At the conclusion of "Dear Specialist: Please don't dump your job on me" [Mar. 22], you asked readers to share similar experiences we have had. I'm a family practitioner, and I see specialists dumping work on primary care physicians all the time. Orders for physical therapy (so the orthopedist's office won't have to get the referral), disability forms, and, of course, the patients.

My favorite example is the case of the patient who called his surgeon's office at a well-known teaching hospital to complain about pain and fever he was experiencing after abdominal surgery. "Go to your primary care doctor, " he was told. Did I mention that this took place on a Friday—before a long holiday weekend?

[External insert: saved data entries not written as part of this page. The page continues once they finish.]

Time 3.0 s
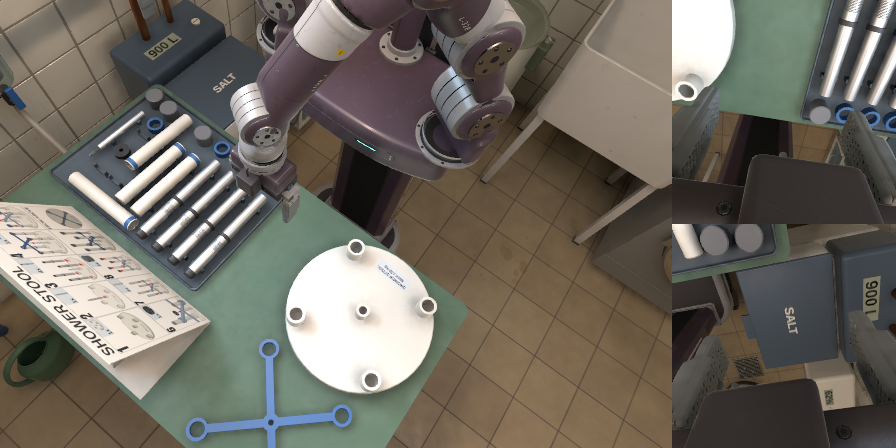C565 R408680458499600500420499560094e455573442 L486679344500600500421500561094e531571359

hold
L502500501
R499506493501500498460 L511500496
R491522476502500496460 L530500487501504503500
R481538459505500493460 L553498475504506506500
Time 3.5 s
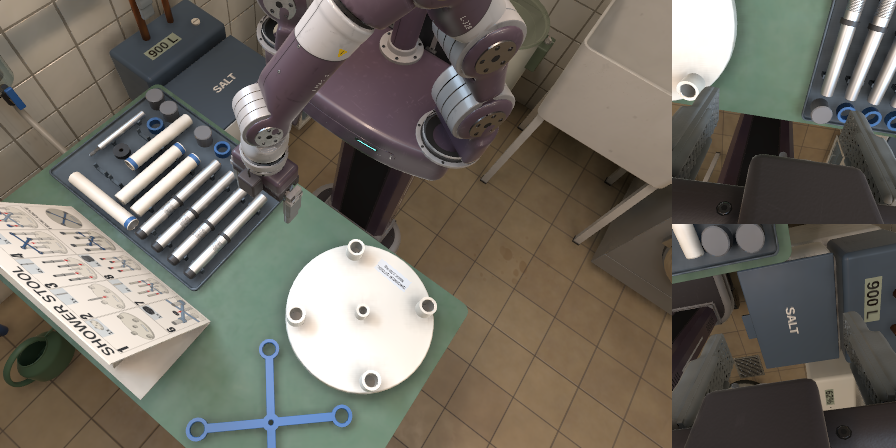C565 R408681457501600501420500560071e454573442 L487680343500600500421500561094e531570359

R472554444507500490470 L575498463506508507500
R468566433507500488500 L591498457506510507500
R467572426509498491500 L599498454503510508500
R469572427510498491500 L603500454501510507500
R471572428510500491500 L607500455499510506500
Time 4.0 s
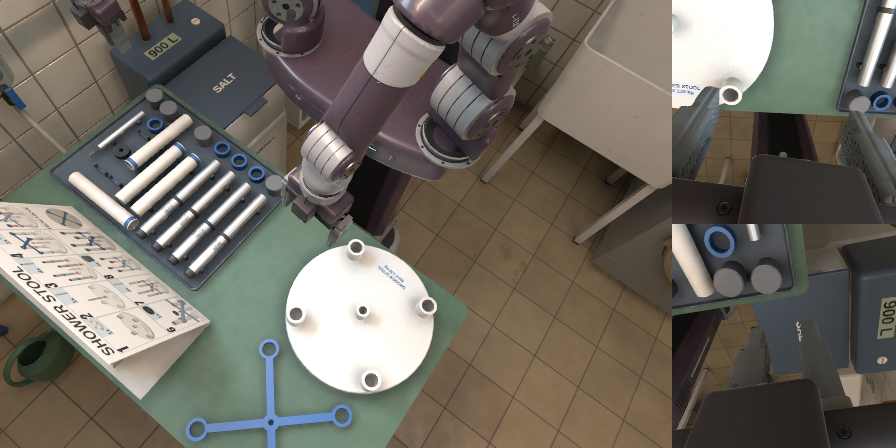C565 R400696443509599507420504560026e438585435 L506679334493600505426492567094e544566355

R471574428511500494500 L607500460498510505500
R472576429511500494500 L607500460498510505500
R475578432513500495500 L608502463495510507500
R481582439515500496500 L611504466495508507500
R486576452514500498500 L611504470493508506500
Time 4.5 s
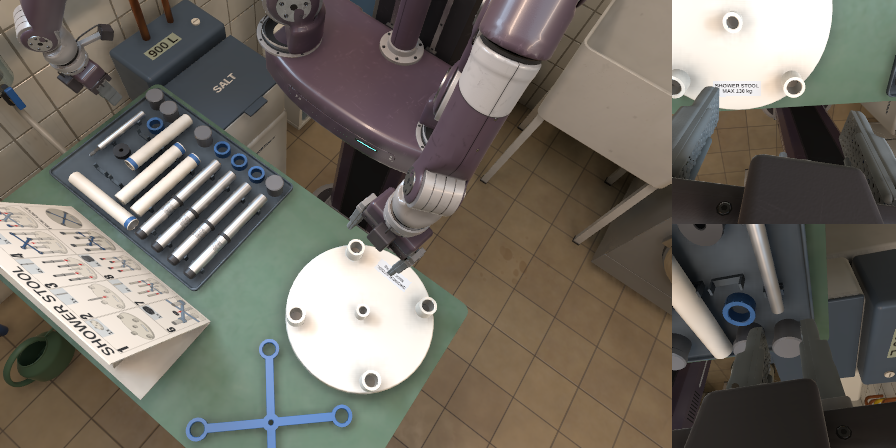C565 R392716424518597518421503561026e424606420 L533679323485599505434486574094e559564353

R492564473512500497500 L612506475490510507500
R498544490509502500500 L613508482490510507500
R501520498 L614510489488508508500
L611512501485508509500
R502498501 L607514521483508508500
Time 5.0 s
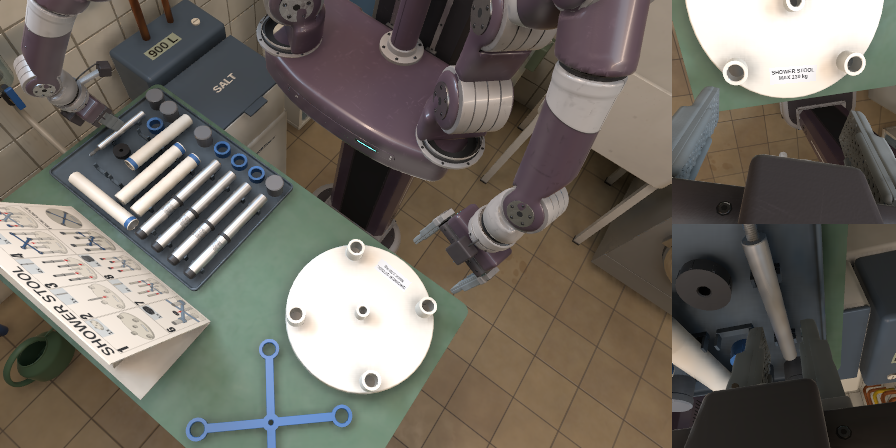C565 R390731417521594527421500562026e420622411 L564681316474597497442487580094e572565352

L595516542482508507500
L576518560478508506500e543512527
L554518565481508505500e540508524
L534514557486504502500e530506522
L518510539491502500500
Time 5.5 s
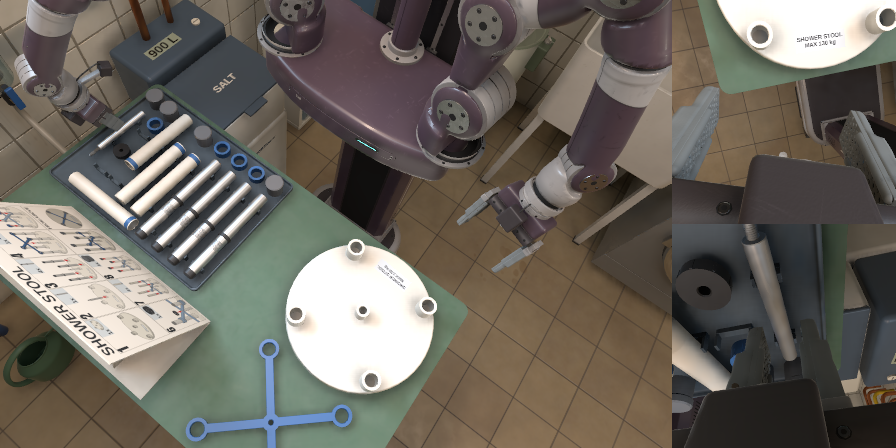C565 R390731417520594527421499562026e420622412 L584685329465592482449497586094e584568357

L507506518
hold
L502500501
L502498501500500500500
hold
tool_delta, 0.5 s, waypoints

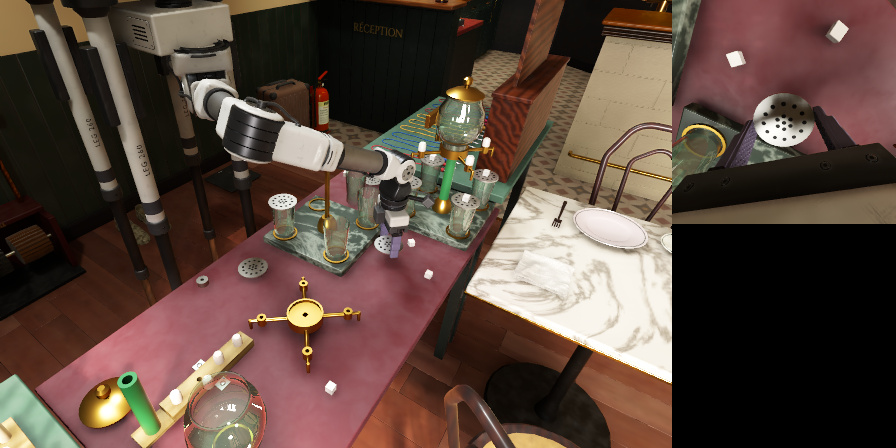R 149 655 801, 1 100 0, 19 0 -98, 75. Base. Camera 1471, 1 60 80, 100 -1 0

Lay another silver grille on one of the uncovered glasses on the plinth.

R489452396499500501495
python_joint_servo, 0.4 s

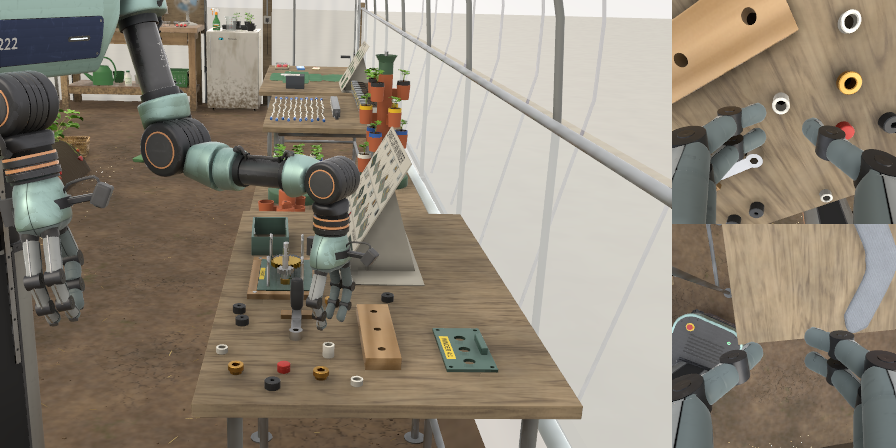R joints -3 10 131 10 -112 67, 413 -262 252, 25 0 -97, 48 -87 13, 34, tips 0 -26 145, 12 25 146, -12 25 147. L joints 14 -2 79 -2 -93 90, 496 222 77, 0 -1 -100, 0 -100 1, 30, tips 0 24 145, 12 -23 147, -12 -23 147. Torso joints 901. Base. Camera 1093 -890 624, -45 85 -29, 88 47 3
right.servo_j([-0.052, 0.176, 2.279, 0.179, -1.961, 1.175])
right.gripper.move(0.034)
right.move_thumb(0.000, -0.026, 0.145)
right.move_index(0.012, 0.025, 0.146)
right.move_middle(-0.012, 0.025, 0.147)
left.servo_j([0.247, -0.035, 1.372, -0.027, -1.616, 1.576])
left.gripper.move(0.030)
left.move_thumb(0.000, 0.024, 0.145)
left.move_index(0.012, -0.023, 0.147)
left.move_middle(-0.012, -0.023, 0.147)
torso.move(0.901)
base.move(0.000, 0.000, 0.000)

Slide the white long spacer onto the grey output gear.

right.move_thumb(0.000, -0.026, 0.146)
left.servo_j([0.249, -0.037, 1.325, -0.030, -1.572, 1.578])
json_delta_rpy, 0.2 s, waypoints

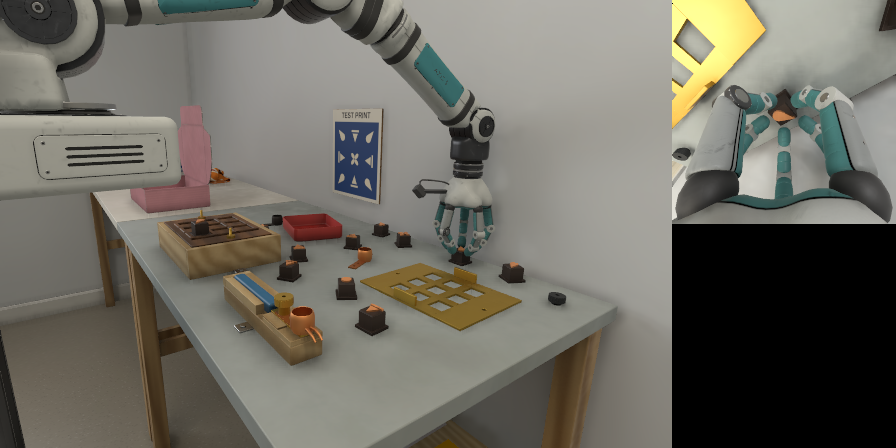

To be fair, most of our local specialists don't unload patients for their own convenience, and at the local level that behavior can be dealt with by selective referrals. The real culprits in our area are specialists in a large city nearby. But I appreciated internist Shelly Kruse's article. It assured me that I am not alone.

Nell Nestor, MD
Hendersonville, TN

Shelly Kruse left out my favorite specialist dump line: "Have your family doctor order lab work for you." The patient leaves his office with no idea of what tests to ask for, and seldom does the specialist send any written directive to me.

Larry D. Sander, MD
Orrville, OH

What a depressing article! It sounds like Kruse needs to retire from the practice of medicine. As a family physician, I'm proud that I follow the progress of all my patients who see specialists. That's what family medicine is all about.

Xavier Cantu, MD
Laredo, TX

My chief complaint about specialists is their failure to communicate. When fee-for-service patients wander from specialist to specialist, they invariably return to me with prescriptions for medicines that interact with their regular drugs or exacerbate a condition that no one had bothered to ask about. The most common example: orthopedists who put patients on NSAIDS that worsen their blood pressure, congestive heart failure, or peptic ulcer, or interact with their anticoagulants. If specialists would simply send me a copy of their office notes, I could be alert to this possibility.

The one redeeming feature of gatekeeper plans is the requirement that primary care doctors authorize consultations. At least that gives us the opportunity to send clinical information to the specialist.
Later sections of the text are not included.